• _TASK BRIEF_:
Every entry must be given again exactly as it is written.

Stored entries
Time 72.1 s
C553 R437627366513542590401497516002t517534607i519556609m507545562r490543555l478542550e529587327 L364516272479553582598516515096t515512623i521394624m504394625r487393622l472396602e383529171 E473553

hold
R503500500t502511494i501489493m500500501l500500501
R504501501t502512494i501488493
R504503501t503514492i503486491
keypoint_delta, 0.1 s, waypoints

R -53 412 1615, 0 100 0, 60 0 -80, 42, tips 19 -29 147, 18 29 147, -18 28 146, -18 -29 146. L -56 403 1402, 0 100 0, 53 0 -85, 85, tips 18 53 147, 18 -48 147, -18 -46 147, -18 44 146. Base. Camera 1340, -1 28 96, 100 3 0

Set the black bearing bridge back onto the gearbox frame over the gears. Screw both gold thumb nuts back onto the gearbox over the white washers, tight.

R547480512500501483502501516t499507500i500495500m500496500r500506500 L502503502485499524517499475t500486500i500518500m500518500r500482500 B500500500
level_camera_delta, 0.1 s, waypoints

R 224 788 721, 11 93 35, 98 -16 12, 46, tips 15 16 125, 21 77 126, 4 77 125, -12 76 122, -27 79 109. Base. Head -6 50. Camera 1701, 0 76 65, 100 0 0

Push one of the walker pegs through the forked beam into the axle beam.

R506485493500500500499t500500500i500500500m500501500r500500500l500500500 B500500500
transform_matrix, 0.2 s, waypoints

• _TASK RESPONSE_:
Time 72.1 s
C553 R437627366513542590401497516002t517534607i519556609m507545562r490543555l478542550e529587327 L364516272479553582598516515096t515512623i521394624m504394625r487393622l472396602e383529171 E473553

hold
R503500500t502511494i501489493m500500501l500500501
R504501501t502512494i501488493
R504503501t503514492i503486491
keypoint_delta, 0.1 s, waypoints

R -53 412 1615, 0 100 0, 60 0 -80, 42, tips 19 -29 147, 18 29 147, -18 28 146, -18 -29 146. L -56 403 1402, 0 100 0, 53 0 -85, 85, tips 18 53 147, 18 -48 147, -18 -46 147, -18 44 146. Base. Camera 1340, -1 28 96, 100 3 0

Set the black bearing bridge back onto the gearbox frame over the gears. Screw both gold thumb nuts back onto the gearbox over the white washers, tight.

R547480512500501483502501516t499507500i500495500m500496500r500506500 L502503502485499524517499475t500486500i500518500m500518500r500482500 B500500500
level_camera_delta, 0.1 s, waypoints

R 224 788 721, 11 93 35, 98 -16 12, 46, tips 15 16 125, 21 77 126, 4 77 125, -12 76 122, -27 79 109. Base. Head -6 50. Camera 1701, 0 76 65, 100 0 0

Push one of the walker pegs through the forked beam into the axle beam.

R506485493500500500499t500500500i500500500m500501500r500500500l500500500 B500500500
transform_matrix, 0.2 s, waypoints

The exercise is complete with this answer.